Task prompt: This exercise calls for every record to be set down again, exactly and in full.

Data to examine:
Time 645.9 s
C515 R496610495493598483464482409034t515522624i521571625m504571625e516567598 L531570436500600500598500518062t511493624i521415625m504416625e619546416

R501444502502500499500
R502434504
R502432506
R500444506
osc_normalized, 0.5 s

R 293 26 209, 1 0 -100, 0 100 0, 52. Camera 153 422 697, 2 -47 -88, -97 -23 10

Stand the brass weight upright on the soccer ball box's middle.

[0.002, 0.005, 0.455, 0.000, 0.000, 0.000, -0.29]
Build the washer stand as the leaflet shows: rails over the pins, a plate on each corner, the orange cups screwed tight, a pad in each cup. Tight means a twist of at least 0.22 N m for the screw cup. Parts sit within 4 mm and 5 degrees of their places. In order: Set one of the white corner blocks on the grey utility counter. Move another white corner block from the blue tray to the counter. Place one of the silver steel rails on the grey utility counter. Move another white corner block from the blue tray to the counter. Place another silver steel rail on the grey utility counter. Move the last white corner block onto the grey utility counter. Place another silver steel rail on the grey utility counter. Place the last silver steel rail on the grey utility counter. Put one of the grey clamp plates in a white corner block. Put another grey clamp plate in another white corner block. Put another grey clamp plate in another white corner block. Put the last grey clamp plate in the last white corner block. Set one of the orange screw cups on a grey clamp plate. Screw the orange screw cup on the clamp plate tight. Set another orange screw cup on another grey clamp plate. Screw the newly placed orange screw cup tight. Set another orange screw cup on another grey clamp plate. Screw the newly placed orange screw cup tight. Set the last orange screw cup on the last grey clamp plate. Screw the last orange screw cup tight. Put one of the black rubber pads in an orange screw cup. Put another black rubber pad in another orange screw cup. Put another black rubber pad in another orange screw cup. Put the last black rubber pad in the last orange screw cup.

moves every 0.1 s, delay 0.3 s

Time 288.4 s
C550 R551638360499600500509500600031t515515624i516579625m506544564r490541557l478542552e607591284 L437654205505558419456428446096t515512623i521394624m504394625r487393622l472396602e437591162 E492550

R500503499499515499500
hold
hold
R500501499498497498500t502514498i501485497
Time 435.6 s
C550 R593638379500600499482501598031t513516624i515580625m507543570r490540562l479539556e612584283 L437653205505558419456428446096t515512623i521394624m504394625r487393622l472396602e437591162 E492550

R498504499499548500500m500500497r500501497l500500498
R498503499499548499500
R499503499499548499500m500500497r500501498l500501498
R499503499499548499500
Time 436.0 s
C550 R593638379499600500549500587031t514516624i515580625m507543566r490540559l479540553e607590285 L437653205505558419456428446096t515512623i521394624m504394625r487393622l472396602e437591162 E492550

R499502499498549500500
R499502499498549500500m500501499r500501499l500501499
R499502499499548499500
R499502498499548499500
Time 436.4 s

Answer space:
Time 645.9 s
C515 R496610495493598483464482409034t515522624i521571625m504571625e516567598 L531570436500600500598500518062t511493624i521415625m504416625e619546416

R501444502502500499500
R502434504
R502432506
R500444506
osc_normalized, 0.5 s

R 293 26 209, 1 0 -100, 0 100 0, 52. Camera 153 422 697, 2 -47 -88, -97 -23 10

Stand the brass weight upright on the soccer ball box's middle.

[0.002, 0.005, 0.455, 0.000, 0.000, 0.000, -0.29]
Build the washer stand as the leaflet shows: rails over the pins, a plate on each corner, the orange cups screwed tight, a pad in each cup. Tight means a twist of at least 0.22 N m for the screw cup. Parts sit within 4 mm and 5 degrees of their places. In order: Set one of the white corner blocks on the grey utility counter. Move another white corner block from the blue tray to the counter. Place one of the silver steel rails on the grey utility counter. Move another white corner block from the blue tray to the counter. Place another silver steel rail on the grey utility counter. Move the last white corner block onto the grey utility counter. Place another silver steel rail on the grey utility counter. Place the last silver steel rail on the grey utility counter. Put one of the grey clamp plates in a white corner block. Put another grey clamp plate in another white corner block. Put another grey clamp plate in another white corner block. Put the last grey clamp plate in the last white corner block. Set one of the orange screw cups on a grey clamp plate. Screw the orange screw cup on the clamp plate tight. Set another orange screw cup on another grey clamp plate. Screw the newly placed orange screw cup tight. Set another orange screw cup on another grey clamp plate. Screw the newly placed orange screw cup tight. Set the last orange screw cup on the last grey clamp plate. Screw the last orange screw cup tight. Put one of the black rubber pads in an orange screw cup. Put another black rubber pad in another orange screw cup. Put another black rubber pad in another orange screw cup. Put the last black rubber pad in the last orange screw cup.

moves every 0.1 s, delay 0.3 s

Time 288.4 s
C550 R551638360499600500509500600031t515515624i516579625m506544564r490541557l478542552e607591284 L437654205505558419456428446096t515512623i521394624m504394625r487393622l472396602e437591162 E492550

R500503499499515499500
hold
hold
R500501499498497498500t502514498i501485497
Time 435.6 s
C550 R593638379500600499482501598031t513516624i515580625m507543570r490540562l479539556e612584283 L437653205505558419456428446096t515512623i521394624m504394625r487393622l472396602e437591162 E492550

R498504499499548500500m500500497r500501497l500500498
R498503499499548499500
R499503499499548499500m500500497r500501498l500501498
R499503499499548499500
Time 436.0 s
C550 R593638379499600500549500587031t514516624i515580625m507543566r490540559l479540553e607590285 L437653205505558419456428446096t515512623i521394624m504394625r487393622l472396602e437591162 E492550

R499502499498549500500
R499502499498549500500m500501499r500501499l500501499
R499502499499548499500
R499502498499548499500
Time 436.4 s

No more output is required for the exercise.